题意:
有一个h行w列的棋盘,里面有一些格子是不能走的,现在要求从左上角走到右下角的方案数。
思路:
若没有不能走的格子,则方案数为\(C_{h-1+w-1}^{h-1}\),对于不能走的点可以用容斥原理减去这些点的方案数,把点根据x坐标以及y坐标排序,\(dp[i]\)表示起点到该点的方案数,则\(dp[i]=C_{cell[i]_x+cell[i]_y-2}^{cell[i]_x-1}- \sum_{j=0}^{j<i}dp[j]*C_{cell[i]_x+cell[i]_y-cell[j]_x-cell[j]_y}^{cell[i]_x-cell[j]_x}\)

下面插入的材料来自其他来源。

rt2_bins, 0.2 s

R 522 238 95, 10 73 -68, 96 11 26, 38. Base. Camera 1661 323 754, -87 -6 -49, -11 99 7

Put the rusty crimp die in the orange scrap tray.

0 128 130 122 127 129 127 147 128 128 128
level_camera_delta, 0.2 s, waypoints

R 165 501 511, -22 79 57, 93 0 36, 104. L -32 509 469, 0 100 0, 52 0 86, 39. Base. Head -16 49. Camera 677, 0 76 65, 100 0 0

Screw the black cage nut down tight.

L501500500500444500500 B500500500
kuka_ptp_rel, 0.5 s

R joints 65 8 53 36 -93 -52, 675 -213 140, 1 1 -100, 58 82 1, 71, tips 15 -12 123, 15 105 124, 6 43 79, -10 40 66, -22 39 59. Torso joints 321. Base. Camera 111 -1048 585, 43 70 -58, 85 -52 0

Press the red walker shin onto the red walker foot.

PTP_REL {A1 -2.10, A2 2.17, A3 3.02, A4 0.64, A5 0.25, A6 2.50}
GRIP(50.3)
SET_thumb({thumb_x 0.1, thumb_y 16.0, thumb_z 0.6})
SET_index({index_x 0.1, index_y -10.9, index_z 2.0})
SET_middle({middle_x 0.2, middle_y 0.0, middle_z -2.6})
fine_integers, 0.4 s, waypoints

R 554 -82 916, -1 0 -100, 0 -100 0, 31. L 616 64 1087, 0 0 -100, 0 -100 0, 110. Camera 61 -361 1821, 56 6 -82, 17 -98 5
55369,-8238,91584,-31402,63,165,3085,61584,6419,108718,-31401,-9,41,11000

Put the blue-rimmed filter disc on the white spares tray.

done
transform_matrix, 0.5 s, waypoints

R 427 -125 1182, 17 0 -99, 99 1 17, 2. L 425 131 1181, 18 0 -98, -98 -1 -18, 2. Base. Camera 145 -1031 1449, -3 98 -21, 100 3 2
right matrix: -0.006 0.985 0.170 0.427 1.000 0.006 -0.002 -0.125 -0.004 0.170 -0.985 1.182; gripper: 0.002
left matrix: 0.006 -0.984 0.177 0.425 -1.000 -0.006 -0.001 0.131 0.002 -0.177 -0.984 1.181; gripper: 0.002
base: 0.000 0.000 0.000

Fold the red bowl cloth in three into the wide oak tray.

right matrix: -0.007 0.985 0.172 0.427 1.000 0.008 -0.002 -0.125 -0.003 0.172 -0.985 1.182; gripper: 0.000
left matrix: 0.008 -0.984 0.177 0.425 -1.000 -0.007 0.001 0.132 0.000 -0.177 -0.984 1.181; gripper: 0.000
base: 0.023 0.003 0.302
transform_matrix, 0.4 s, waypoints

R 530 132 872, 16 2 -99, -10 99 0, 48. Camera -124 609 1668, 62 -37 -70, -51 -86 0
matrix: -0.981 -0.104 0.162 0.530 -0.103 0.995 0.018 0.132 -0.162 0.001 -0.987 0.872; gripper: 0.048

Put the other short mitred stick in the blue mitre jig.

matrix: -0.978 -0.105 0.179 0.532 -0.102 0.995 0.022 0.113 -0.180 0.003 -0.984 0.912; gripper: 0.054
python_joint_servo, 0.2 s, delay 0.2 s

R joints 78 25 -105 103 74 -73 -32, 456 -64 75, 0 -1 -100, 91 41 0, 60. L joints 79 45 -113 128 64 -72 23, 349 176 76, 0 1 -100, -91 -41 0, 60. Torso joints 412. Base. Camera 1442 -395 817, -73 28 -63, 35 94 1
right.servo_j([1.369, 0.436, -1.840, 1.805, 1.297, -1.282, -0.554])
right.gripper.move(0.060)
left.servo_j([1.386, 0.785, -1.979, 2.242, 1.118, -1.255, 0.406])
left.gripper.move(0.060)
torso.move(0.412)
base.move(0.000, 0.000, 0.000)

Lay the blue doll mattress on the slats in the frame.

需要用逆元求组合数,逆元求法:可以用扩展欧几里德定理,若a与模p互质,根据费马小定理可得其逆元等于\(a^{p-2}\),可以快速幂取模求出。
#include <iostream>
#include <algorithm>
#include <cstdio>
#include <cstring>
#include <cmath>
using namespace std;
#define FIO ios_base::sync_with_stdio(false); cin.tie(nullptr); cout.tie(nullptr);
#define FILEREAD freopen("input.txt", "r", stdin);
const int INF = 0x3f3f3f3f;
const int N = 2001;
const int MOD = 1e9 + 7;
struct node
{
int x, y;
}cell[N];
long long dp[N], fac[N * 100], inv[N * 100];
bool cmp(const node &a, const node &b)
{
if (a.x == b.x)
return a.y < b.y;
else
return a.x < b.x;
}
long long quick_mod(long long a, long long b)
{
long long ans = 1;
while (b) {
if (b & 1)
ans = ans * a % MOD;
a = a * a % MOD;
b >>= 1;
}
return ans;
}
void getfac()
{
fac[0] = inv[0] = 1;
for (int i = 1; i <= 200000; ++i) {
fac[i] = fac[i - 1] * i % MOD;
inv[i] = quick_mod(fac[i], MOD - 2);
}
}
long long C(int a, int b)
{
if (a < 0 || b < 0 || a < b)
return 0;
else if (b == 0 || a == b)
return 1;
else
return fac[a] * (inv[b] * inv[a - b] % MOD) % MOD;
}
int main()
{
#ifndef ONLINE_JUDGE
FILEREAD
#endif
FIO
int w, h, n;
cin >> h >> w >> n;
for (int i = 0; i < n; ++i)
cin >> cell[i].x >> cell[i].y;
cell[n].x = h;
cell[n].y = w;
++n;
sort(cell, cell + n, cmp);
getfac();
for (int i = 0; i < n; ++i) {
dp[i] = C(cell[i].x + cell[i].y - 2, cell[i].x - 1);
for (int j = 0; j < i; ++j)
dp[i] = ((dp[i] - C(cell[i].x + cell[i].y - cell[j].x - cell[j].y, cell[i].x - cell[j].x) * dp[j]) % MOD + MOD) % MOD;
}
cout << dp[n - 1] << endl;
return 0;
}